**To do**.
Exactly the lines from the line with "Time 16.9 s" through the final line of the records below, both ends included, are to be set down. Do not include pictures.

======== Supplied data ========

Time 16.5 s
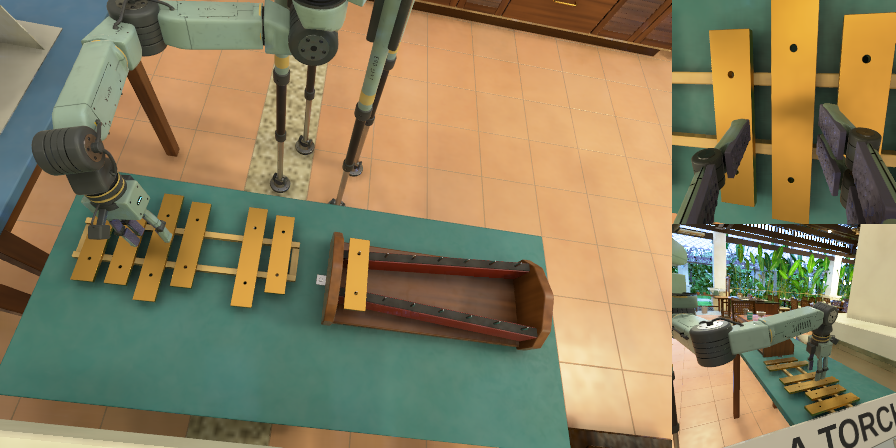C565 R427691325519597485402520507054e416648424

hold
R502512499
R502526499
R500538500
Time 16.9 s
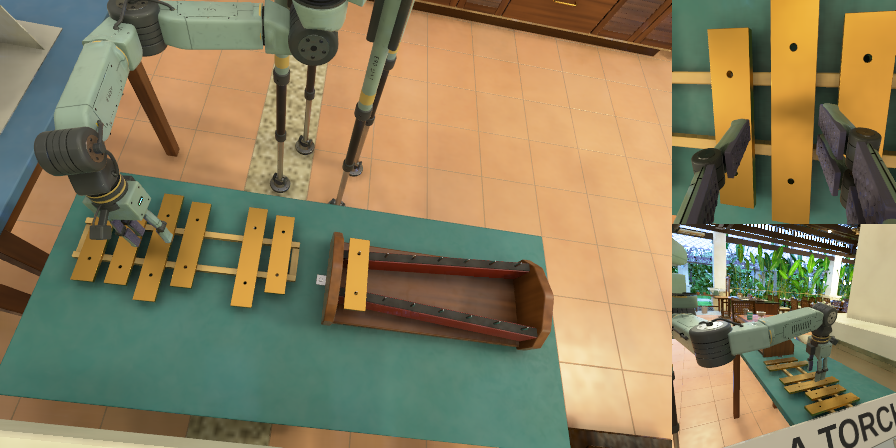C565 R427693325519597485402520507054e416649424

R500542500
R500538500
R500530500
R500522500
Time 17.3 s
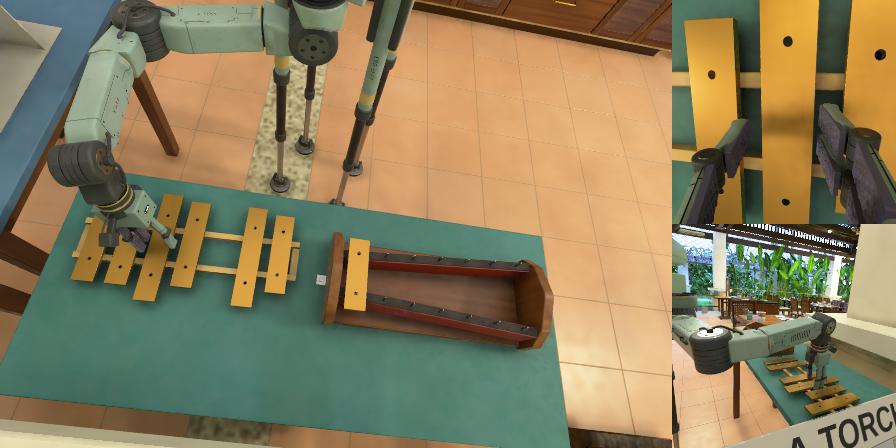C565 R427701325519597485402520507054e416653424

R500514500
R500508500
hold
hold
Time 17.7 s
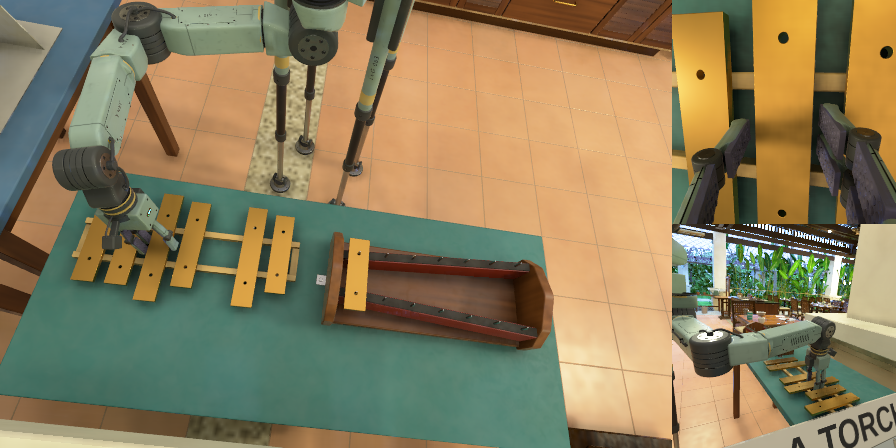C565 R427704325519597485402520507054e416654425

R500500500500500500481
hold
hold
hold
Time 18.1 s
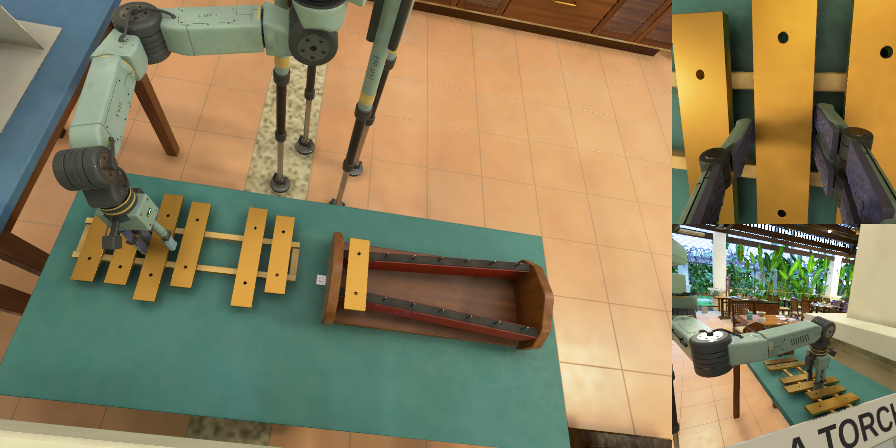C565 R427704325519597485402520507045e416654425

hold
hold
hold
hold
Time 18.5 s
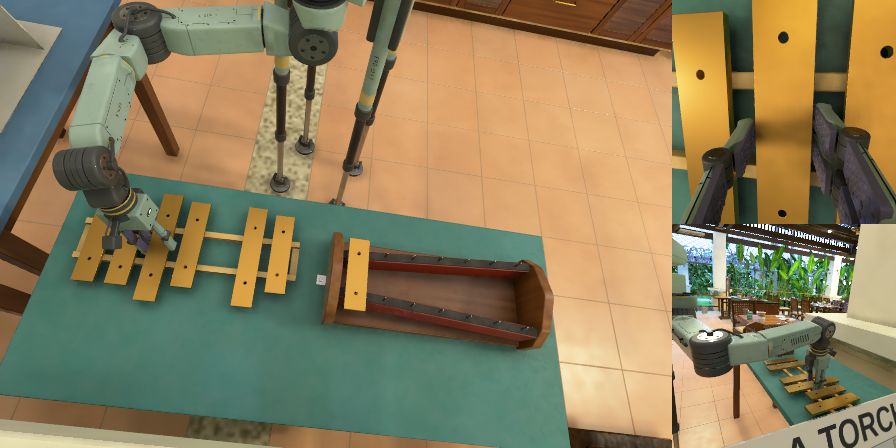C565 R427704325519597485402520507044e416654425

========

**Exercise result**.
Time 16.9 s
C565 R427693325519597485402520507054e416649424

R500542500
R500538500
R500530500
R500522500
Time 17.3 s
C565 R427701325519597485402520507054e416653424

R500514500
R500508500
hold
hold
Time 17.7 s
C565 R427704325519597485402520507054e416654425

R500500500500500500481
hold
hold
hold
Time 18.1 s
C565 R427704325519597485402520507045e416654425

hold
hold
hold
hold
Time 18.5 s
C565 R427704325519597485402520507044e416654425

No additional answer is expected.